CI, confidence interval; AOR, adjusted odds ratio; BMI, body mass index; COR, crude odds ratio; HC, hip circumference; MetS, metabolic syndrome; WC, waist circumference.
Figure 1
Table 3
| Variables | H. pylori status | Total | ||||
|---|---|---|---|---|---|---|
| Positive | Negative | |||||
| N (%) | 95% CI | N (%) | 95% CI | N (%) | 95% CI | |
| Low HDL-C | 52(45.6) | 36.3–55.2 | 54(47.4) | 37.9–56.9 | 106(46.5) | 39.9–53.2 |
| SBP ≥ 130 mmHg | 24(21.1) | 14–29.7 | 19(16.7) | 10.3–24.8 | 43(18.9) | 14–24.6 |
| DBP ≥ 85 mmHg | 29(25.4) | 17.7–34.4 | 15(13.2 | 7.6–20.8 | 44(19.3) | 14.4–25.0 |
| Hypertriglyceridemia | 12(10.5) | 5.6–11.7 | 8(7.0) | 3.1–13.4 | 20(8.8) | 5.4–13.2 |
| Hyperglycemia | 32(28.1) | 20.1–37.3 | 22(19.3) | 12.5–27.5 | 54(23.7) | 18.3–29.7 |
| WC ≥ 94 cm for men or ≥80 cm for women | 11(9.6) | 4.9–16.6 | 5(4.4) | 1.4–9.9) | 16(7.0) | 4.1–11.1 |
| MetS | 31(27.2) | 19.3–37.3 | 22(19.3) | 12.5–27.7 | 53(23.2) | 17.9–29.3 |
MetS among H. pylori-positive and H. pylori-negative patients (N=228 at THMGH, Northeast Ethiopia, 2022).
CI, confidence interval; HDL, high-density lipoprotein; LDL, low-density lipoprotein; MetS, metabolic syndrome.
Figure 2
Factors associated with MetS
In bivariate analysis, marital status, education status, occupation, and hyperglycemia were found to have statistically significant associations with MetS (p < 0.05). However, in the multivariable analysis, only fasting blood glucose (FPG) and marital status showed a statistically significant association with MetS. In addition, our analysis did not find a statistically significant association between H. pylori status and the frequency of metabolic syndrome (Table 2).
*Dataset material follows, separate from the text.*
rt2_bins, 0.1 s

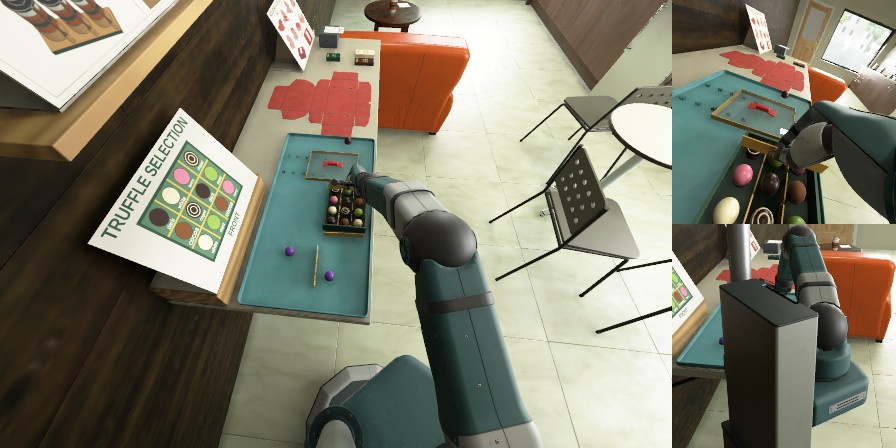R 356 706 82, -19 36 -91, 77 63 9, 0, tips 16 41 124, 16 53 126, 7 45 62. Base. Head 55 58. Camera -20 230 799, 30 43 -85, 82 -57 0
Biochemical and anthropometric comparisons
Participants with H. pylori infection had significantly higher median serum LDL-C (p < 0.001), TG (p = 0.036), TC (p < 0.001), and SBP (p <0.001) compared to H. pylori-negative participants (Table 4) and (Figure 3).
Table 4
| Variables | H. pylori status | p-value | |
|---|---|---|---|
| Positive, median (IQR) | Negative, median (IQR) | ||
| Age | 31(22,42) | 31(20,38) | 0.076 |
| WC | 75(69,86.25) | 77(70.75,82) | 0.811 |
| SBP | 110(105,115) | 110(110,120) | <0.001 |
| DBP | 70(65,80) | 70(70,80) | 0.086 |
| FBS | 90(83.75,100) | 90(84,97.25) | 0.544 |
| HDL | 41(35,47) | 40(33.75,44) | 0.361 |
| LDL | 107.5(90,144.85) | 95(79.45,115.8) | <0.001 |
| TG | 92(65,117) | 83(58.5,102) | 0.036 |
| TC | 143(119.75, 169) | 125(110,143) | <0.001 |
Comparison of biochemical and anthropometric variables among H. pylori-positive and H. pylori-negative study participants (Mann–Whitney U test).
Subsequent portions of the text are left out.